Dranan a clamsé. On va organiser les luttes, là. Si tu veux venir faire un tour, c’est le moment.

C’était la première fois que tu assistais aux luttes de succession. Tu les savais l’occasion de se prélasser, servir de grands banquets, se réunir autour d’un feu le soir et oublier temporairement les guerres. Tu as aussi appris que les clans s’assurent qu’elles durent le plus longtemps possible.

Une partie de toi appréciait cet aspect de Riao, mais tu aurais préféré que les réjouissances prennent fin. Sooyolane t’attendait et Baraghi ne cesserait de te hanter que si tu t’emparais de son clan.

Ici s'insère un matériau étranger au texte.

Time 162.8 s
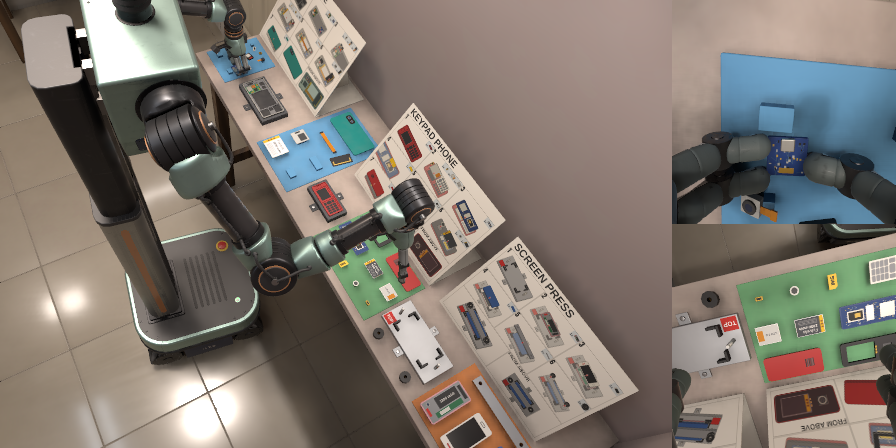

Tu serrais les dents en songeant au Naræs défunt. « C’est du passé », fallait-il sans doute penser, mais la formule n’aidait en rien à accepter l’immuable. Peut-être le passé t’avait-il rendue plus forte ; qui pouvait le dire ? Mais il t’avait indéniablement amochée. Tes réflexions se tournaient vers Nyemëlls ; ton propre sang. Tu détestais son existence calme et facile, tu te fichais de savoir qu’il n’y était pour rien, qu’il ne te l’avait pas volée. Tu détestais envier quelqu’un qui n’avait jamais eu à craindre pour sa vie.

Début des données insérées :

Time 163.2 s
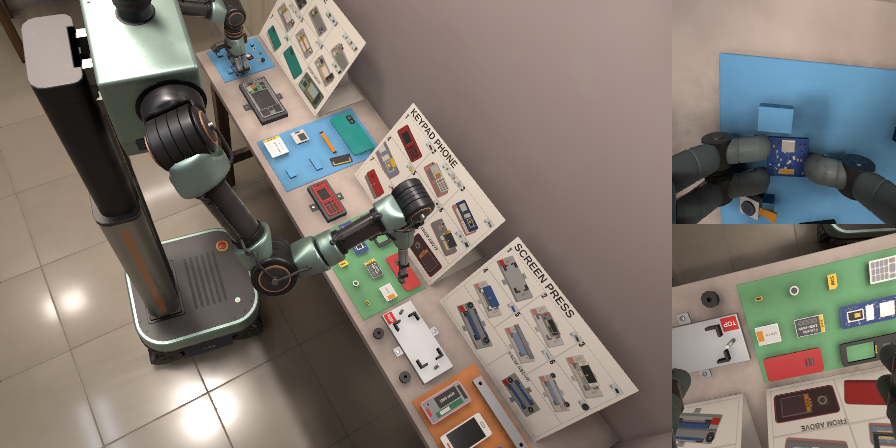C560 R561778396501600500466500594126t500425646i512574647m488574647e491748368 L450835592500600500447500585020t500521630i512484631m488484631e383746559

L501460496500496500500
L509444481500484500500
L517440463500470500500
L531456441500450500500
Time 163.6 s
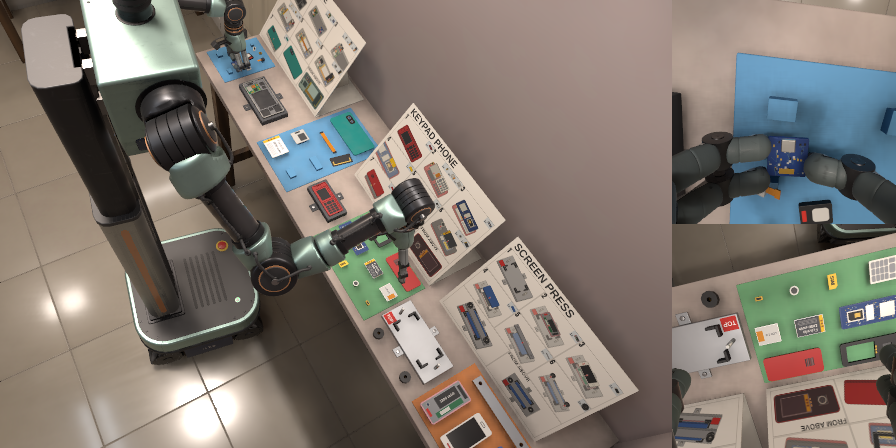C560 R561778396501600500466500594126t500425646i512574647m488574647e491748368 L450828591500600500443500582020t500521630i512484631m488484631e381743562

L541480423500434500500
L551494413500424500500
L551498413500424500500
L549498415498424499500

Riao restait vigilant car, même si la pratique était honnie, sans gloire aucune, il arrivait qu’un clan attaque pendant les luttes.

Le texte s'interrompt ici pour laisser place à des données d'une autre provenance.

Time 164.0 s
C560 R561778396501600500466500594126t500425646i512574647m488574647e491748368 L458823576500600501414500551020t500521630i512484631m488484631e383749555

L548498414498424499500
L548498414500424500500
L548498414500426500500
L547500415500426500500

Sous le sourire amusé de Salainashra, la chasse, les banquets, la fête, les jeux et quelques affrontements rythmaient les journées. Pirishæl, la Scintillante, avait fait le chemin depuis l’autre bout du ciel pour prendre part aux célébrations, et allumé ses feux de joie pour l’occasion. Que le décès d’un Naræs provoque de telles réjouissances te semblait une incongruité typiquement dai. Pour se donner bonne conscience, on prétend parfois que les festivités permettent à l’âme du Naræs de s’envoler emplie d’allégresse. En vérité, chaque opportunité de se retirer un moment des conflits claniques est avidement saisie. Aussi guerrier soit le peuple dai, la paix lui procure une liesse étonnante.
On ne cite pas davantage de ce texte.